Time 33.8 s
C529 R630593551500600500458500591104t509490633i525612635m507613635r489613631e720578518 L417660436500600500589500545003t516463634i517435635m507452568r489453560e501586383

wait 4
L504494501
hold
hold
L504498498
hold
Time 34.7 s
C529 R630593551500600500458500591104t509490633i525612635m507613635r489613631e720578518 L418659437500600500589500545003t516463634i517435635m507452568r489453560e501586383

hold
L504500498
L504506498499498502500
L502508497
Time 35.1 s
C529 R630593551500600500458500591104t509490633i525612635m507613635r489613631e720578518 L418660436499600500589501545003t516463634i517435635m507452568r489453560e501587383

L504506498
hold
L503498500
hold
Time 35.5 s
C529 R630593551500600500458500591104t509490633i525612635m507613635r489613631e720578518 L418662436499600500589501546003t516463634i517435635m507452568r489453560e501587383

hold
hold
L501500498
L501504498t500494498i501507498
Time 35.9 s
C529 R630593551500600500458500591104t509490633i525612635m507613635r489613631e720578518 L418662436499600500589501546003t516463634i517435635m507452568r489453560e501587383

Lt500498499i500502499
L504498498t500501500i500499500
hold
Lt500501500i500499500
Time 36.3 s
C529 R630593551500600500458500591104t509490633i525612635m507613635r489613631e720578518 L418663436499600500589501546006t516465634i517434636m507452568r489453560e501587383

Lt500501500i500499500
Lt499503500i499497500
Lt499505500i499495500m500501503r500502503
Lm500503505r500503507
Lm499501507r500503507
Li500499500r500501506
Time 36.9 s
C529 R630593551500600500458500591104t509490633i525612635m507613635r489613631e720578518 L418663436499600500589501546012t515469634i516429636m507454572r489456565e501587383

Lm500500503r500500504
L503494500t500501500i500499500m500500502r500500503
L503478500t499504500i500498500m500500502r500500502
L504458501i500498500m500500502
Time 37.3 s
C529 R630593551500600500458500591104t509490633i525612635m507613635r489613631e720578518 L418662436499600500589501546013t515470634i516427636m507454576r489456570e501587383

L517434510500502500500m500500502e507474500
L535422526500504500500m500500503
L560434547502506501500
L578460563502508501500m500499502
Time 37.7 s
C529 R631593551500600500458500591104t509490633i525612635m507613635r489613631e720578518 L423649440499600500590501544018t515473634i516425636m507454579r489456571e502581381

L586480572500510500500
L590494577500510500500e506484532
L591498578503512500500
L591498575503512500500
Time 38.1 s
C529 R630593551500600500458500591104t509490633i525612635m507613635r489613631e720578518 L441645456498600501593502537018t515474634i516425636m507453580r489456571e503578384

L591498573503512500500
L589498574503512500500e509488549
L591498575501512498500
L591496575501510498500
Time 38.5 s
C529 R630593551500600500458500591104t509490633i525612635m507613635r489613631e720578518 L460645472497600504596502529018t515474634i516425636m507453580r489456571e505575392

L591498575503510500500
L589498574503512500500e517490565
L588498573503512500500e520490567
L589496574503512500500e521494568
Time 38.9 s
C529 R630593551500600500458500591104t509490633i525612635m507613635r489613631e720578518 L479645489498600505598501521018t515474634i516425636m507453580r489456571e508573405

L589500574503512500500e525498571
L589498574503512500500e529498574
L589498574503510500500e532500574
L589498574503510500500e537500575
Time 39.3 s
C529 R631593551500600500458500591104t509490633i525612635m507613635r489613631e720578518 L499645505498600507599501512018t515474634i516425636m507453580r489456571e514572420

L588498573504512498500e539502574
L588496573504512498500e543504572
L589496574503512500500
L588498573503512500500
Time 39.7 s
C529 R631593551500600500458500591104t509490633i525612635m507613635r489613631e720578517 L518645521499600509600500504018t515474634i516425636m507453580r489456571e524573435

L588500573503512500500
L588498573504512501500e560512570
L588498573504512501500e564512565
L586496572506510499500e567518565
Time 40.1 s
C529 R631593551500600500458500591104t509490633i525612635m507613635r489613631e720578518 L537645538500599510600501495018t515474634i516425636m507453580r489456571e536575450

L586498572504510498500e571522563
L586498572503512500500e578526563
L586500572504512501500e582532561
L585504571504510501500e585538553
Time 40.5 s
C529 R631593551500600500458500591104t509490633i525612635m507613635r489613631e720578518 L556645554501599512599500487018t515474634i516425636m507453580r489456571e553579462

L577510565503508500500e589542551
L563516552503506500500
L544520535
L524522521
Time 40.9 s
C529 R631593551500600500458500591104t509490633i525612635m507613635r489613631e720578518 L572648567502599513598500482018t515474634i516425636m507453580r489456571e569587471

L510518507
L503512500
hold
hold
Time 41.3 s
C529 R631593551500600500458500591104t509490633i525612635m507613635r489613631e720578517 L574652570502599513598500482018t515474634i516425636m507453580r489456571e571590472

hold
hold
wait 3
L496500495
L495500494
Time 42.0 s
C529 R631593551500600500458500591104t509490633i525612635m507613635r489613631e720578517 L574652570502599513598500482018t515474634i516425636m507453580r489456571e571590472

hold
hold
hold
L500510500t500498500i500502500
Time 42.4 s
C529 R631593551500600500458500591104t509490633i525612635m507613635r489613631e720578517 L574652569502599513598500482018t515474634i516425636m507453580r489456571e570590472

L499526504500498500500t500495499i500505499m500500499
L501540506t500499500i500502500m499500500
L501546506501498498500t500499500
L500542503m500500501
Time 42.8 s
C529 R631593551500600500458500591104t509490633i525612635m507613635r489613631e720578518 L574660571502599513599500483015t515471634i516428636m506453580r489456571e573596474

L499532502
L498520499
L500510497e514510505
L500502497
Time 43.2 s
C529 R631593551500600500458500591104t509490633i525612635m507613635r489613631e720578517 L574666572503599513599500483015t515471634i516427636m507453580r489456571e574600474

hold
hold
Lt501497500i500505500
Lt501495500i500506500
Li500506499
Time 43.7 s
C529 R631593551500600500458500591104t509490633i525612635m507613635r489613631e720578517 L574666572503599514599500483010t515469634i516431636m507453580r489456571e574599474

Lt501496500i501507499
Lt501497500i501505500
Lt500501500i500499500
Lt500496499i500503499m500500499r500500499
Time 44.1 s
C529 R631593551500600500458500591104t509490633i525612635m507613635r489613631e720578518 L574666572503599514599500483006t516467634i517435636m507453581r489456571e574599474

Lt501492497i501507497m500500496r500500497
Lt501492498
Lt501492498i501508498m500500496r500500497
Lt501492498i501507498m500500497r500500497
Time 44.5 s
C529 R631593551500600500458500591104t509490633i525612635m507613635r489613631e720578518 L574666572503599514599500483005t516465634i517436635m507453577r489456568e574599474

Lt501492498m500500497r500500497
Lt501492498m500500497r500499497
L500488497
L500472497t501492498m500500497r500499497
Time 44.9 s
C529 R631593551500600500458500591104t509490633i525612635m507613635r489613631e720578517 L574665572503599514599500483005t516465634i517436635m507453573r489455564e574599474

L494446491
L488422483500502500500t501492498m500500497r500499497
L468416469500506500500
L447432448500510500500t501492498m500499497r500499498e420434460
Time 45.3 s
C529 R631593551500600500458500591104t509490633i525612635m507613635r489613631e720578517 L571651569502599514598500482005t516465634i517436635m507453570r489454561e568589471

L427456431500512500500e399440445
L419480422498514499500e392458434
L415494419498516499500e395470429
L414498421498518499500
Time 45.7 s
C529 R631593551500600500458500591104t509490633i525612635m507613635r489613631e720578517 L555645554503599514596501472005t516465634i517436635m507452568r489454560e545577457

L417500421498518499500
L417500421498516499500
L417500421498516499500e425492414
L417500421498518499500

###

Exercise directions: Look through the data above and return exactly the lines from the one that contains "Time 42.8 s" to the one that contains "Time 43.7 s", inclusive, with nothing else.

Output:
Time 42.8 s
C529 R631593551500600500458500591104t509490633i525612635m507613635r489613631e720578518 L574660571502599513599500483015t515471634i516428636m506453580r489456571e573596474

L499532502
L498520499
L500510497e514510505
L500502497
Time 43.2 s
C529 R631593551500600500458500591104t509490633i525612635m507613635r489613631e720578517 L574666572503599513599500483015t515471634i516427636m507453580r489456571e574600474

hold
hold
Lt501497500i500505500
Lt501495500i500506500
Li500506499
Time 43.7 s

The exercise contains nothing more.